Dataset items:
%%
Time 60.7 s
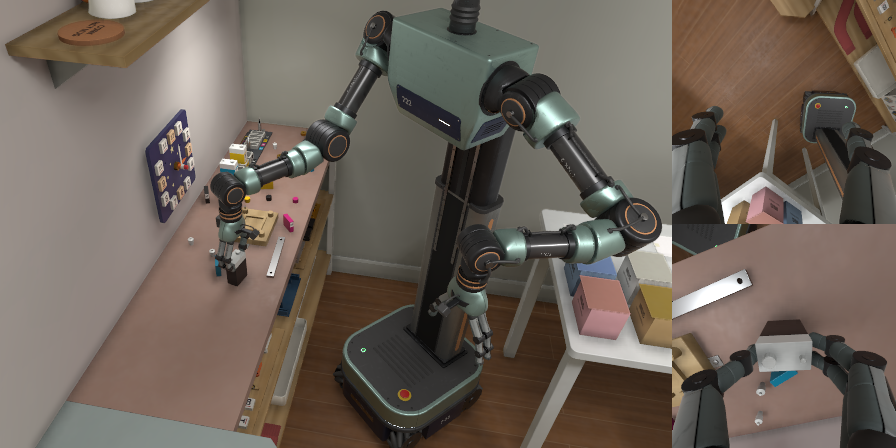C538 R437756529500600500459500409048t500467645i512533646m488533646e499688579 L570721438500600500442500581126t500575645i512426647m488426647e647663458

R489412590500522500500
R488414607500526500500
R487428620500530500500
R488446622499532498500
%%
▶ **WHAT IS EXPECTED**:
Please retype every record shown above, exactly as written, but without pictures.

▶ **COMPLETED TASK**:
Time 60.7 s
C538 R437756529500600500459500409048t500467645i512533646m488533646e499688579 L570721438500600500442500581126t500575645i512426647m488426647e647663458

R489412590500522500500
R488414607500526500500
R487428620500530500500
R488446622499532498500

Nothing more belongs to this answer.